China's government promised sweeping reforms Wednesday to promote sustainable growth in its slowing economy by opening state-dominated industries to private investment, making its banks more market-oriented and encouraging consumer spending.
In his first annual policy speech as China's top economic official, Premier Li Keqiang said Beijing will encourage competition, ease exchange rate controls and improve access to credit for productive businesses.
Li's pledges were in line with Communist Party plans issued in November that call for promoting market forces and domestic consumption to replace a model based on exports and investment that delivered three decades of explosive growth but has run out of steam.
"We need to make sure the market plays a decisive role," said Li in a nationally televised speech to China's ceremonial legislature. He promised to "break mental shackles and vested interests" — a reference to possible resistance from state companies that might lose subsidies and monopolies.
Entrepreneurs and investors are watching the annual meeting of the National People's Congress for details of how the party will carry out its November pledge. Beijing has issued a flurry of minor changes such as simplifying processes for registering new businesses but has yet to take action on major tasks such as overhauling the state-run banking system.
Despite pledges of reform, the ruling party made clear the limits to possible change in its November plan by declaring that state ownership will remain the core of the economy.
The changes come as the ruling party tries to steer China to cleaner, more energy-efficient growth based on service industries and technology following the past decade's blistering expansion.
Growth last year tumbled to a two-decade low of 7.7 percent, due largely to government curbs imposed to cool a lending and investment boom.

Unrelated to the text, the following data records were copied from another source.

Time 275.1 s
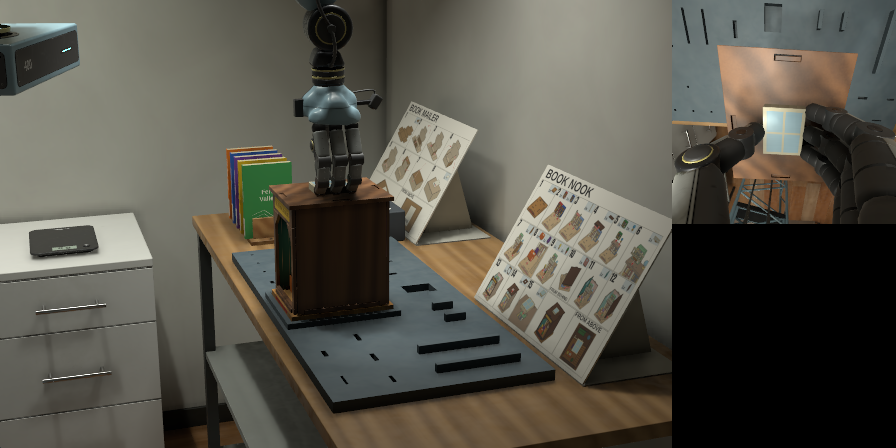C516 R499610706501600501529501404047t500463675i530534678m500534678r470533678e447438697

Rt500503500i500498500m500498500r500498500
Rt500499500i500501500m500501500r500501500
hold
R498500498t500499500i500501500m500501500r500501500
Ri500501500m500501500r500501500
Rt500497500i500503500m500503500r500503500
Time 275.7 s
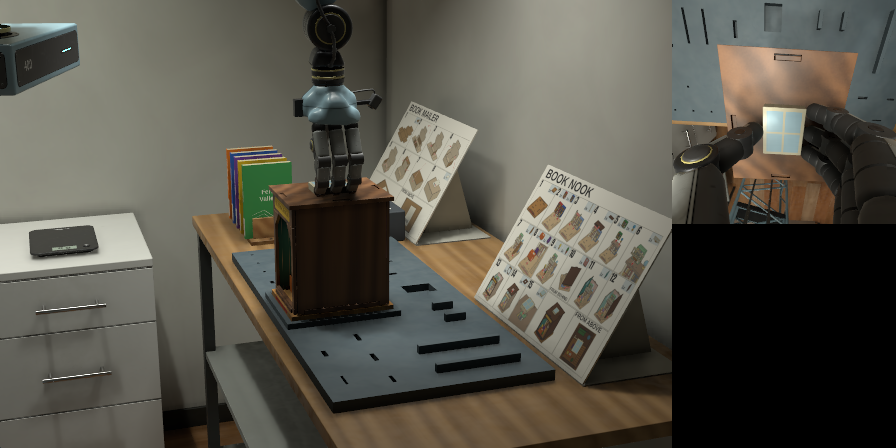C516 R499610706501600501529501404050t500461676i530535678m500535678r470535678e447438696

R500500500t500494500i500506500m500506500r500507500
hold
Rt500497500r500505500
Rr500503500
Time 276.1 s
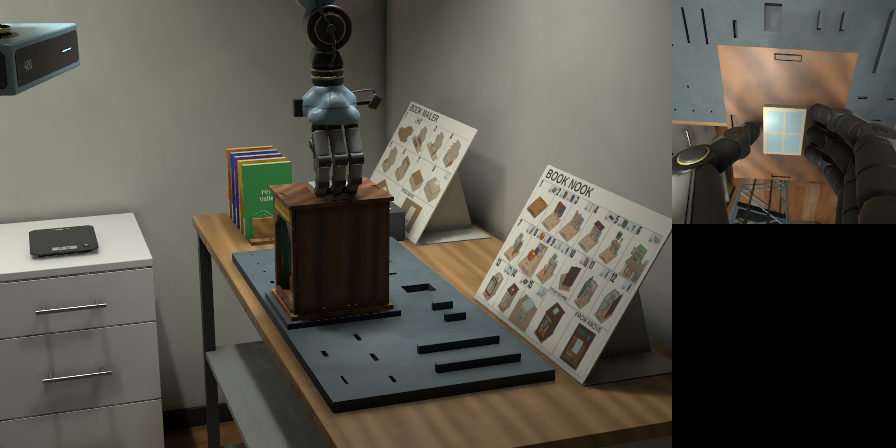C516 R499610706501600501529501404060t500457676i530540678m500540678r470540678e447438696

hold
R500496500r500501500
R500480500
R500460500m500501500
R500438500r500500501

It was barely half of 2007's explosive 14.2 percent rate.
Li announced an official growth target of 7.5 percent for this year. That was unchanged from last year's target and in line with growth forecasts by the International Monetary Fund and private sector analysts.

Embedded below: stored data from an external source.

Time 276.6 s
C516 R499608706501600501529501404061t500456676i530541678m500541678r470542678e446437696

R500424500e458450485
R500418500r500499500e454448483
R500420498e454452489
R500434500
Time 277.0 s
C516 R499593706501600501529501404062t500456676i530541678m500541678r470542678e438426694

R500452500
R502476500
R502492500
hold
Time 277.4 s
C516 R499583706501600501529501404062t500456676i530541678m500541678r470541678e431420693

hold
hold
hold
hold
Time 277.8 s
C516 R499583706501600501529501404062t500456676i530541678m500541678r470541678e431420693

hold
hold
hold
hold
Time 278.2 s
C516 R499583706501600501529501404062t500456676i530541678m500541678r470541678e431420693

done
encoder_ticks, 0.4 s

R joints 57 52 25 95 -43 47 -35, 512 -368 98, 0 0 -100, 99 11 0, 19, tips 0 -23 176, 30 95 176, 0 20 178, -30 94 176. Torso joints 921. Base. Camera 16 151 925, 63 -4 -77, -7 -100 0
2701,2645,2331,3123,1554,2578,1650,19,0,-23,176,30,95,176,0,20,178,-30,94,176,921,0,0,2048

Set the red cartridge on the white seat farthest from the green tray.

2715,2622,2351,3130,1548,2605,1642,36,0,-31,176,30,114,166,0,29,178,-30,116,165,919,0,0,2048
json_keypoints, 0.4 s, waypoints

Li promised an array of changes in banking and finance that reform advocates say are essential to making the economy more efficient and productive.
Banks will be given more control over lending and interest rates, the premier said. That would allow profitable companies to compete for credit by paying higher rates, possibly channeling more money to entrepreneurs who generate most of China's new jobs and wealth but are mostly unable to get loans from the state-run system. It also might boost rates paid on savings, putting more money in the pockets of Chinese families and encouraging consumer spending.
The premier also threw the government's support behind the growth of popular new Internet-based banking services, promising to promote their "healthy development."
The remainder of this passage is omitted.